The BehavioralMetrics module provides execution-oriented metrics derived from the static structure of a quantum circuit. Unlike structural or element metrics, which characterize complexity and gate composition, behavioral metrics aim to capture how the circuit behaves as a computational process.

These metrics approximate dynamic execution features without running the circuit, following methods from Lubinski et al. (2023) and Tomesh et al. (2022).

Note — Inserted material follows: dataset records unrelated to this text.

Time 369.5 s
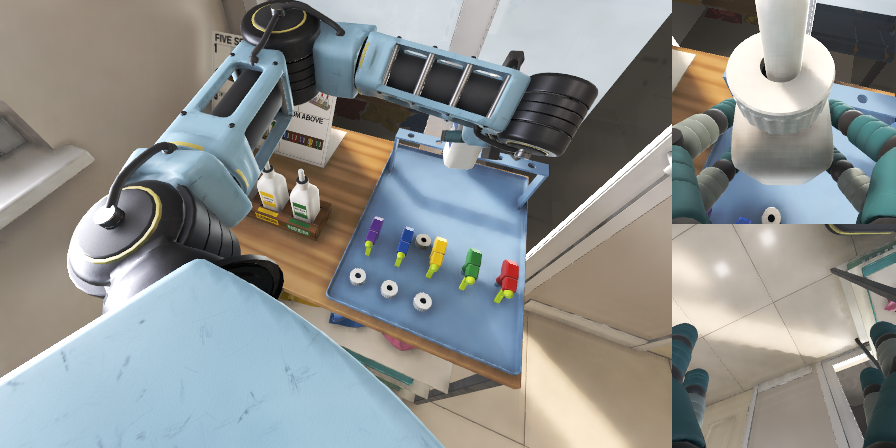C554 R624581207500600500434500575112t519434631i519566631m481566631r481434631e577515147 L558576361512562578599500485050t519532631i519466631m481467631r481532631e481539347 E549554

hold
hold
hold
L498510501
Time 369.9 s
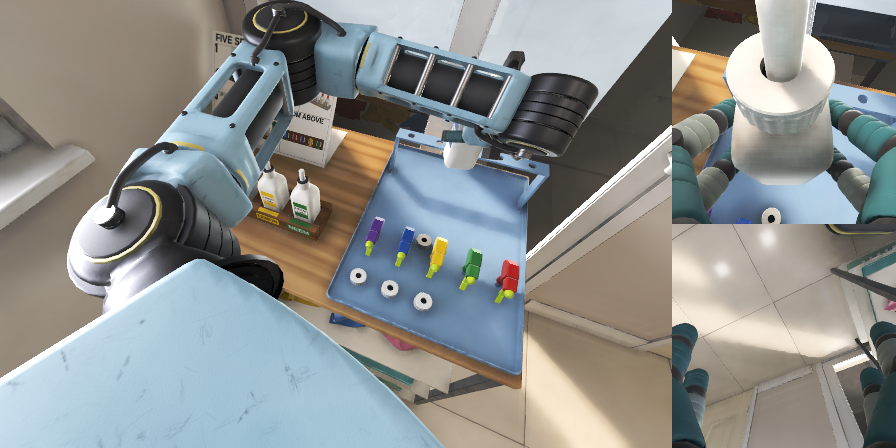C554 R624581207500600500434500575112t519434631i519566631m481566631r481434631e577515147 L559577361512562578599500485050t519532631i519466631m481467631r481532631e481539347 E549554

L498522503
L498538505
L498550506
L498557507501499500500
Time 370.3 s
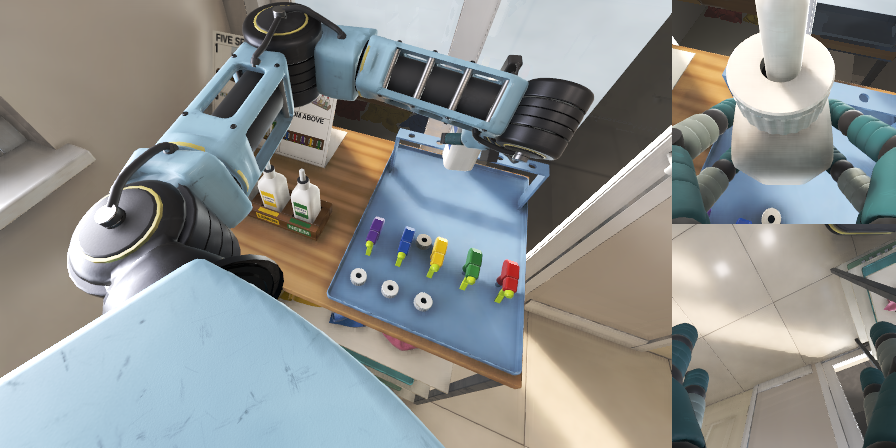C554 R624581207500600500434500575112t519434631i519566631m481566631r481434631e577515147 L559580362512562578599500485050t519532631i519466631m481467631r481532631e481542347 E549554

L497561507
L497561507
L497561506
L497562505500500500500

The following behavioral dimensions are computed:

  1. Normalized Depth Depth of the circuit after transpilation to a canonical gate set {rx, ry, rz, cx}, normalized through basis unification.

  2. Program Communication Communication intensity derived from the interaction graph, reflecting how frequently qubits must exchange information (two-qubit operations).

  3. Critical-Depth Ratio of two-qubit operations on the DAG’s critical path to the total number of two-qubit operations, measuring how strongly entangling gates define execution time.

  4. Measurement Fraction of circuit layers involving measurement or reset operations, with emphasis on mid-circuit measurement.

  5. Liveness Ratio of active qubit-time slots across the circuit, estimating concurrency and qubit usage over time.

  6. Parallelism (Cross-Talk Susceptibility) A normalized metric derived from the ratio between gate count, depth, and qubit count, approximating susceptibility to cross-talk and parallel-execution density.

These metrics complement QWARD’s structural and element-level metrics by capturing temporal, interactive, and execution-critical behavior.

Autosummary

BehavioralMetrics(circuit)

Extract behavioral metrics from QuantumCircuit objects.

Selected Formulas

Normalized Depth Depth after transpilation to basis {rx, ry, rz, cx}.

Program Communication Based on interaction graph G: C = Σ d(qᵢ) / (N(N−1)) where d(qᵢ) is the degree of qubit i and N is the number of qubits.

Critical-Depth D = ned / ne where ned = two-qubit gates on the critical path, ne = total two-qubit gates.

Measurement Ratio M = l_mcm / d where l_mcm = layers containing measurement/reset, d = total layers (circuit depth).

Liveness L = Σ Aᵢⱼ / (n · d) where Aᵢⱼ = 1 if qubit i is active in layer j.

Parallelism P = (ng/d 1) / (n 1) where ng = number of gates excluding barrier/measure/reset.

Usage Example

from qiskit import QuantumCircuit
from qward.metrics import BehavioralMetrics

qc = QuantumCircuit(3)
qc.h(0)
qc.cx(0, 1)
qc.measure_all()

metrics = BehavioralMetrics(qc).get_metrics()

print("Normalized Depth:", metrics.normalized_depth)
print("Program Communication:", metrics.program_communication)
print("Critical Depth:", metrics.critical_depth)
print("Liveness:", metrics.liveness)

Notes

  • All behavioral metrics are pre-runtime and require only static analysis.

  • Normalized depth depends on successful transpilation to the canonical basis.

  • Program communication and critical-depth are graph-theoretic and depend on the circuit’s DAG (Directed Acyclic Graph) representation.

  • Liveness ignores barrier operations, treating them as non-informative for execution activity.

  • Parallelism is clamped to the [0, 1] interval.

References

  • [1] T. Lubinski et al., “Application-Oriented Performance Benchmarks for

Quantum Computing,” in IEEE Transactions on Quantum Engineering, vol. 4, pp. 1-32, 2023, Art no. 3100332, doi: 10.1109/TQE.2023.3253761.

  • [2] T. Tomesh, P. Gokhale, V. Omole, G. S. Ravi, K. N. Smith, J. Viszlai,

X.-C. Wu, N. Hardavellas, M. R. Martonosi y F. T. Chong, “SupermarQ: A scalable quantum benchmark suite,” in Proc. 2022 IEEE International Symposium on High-Performance Computer Architecture (HPCA), 2022, doi: 10.1109/HPCA53966.2022.00050.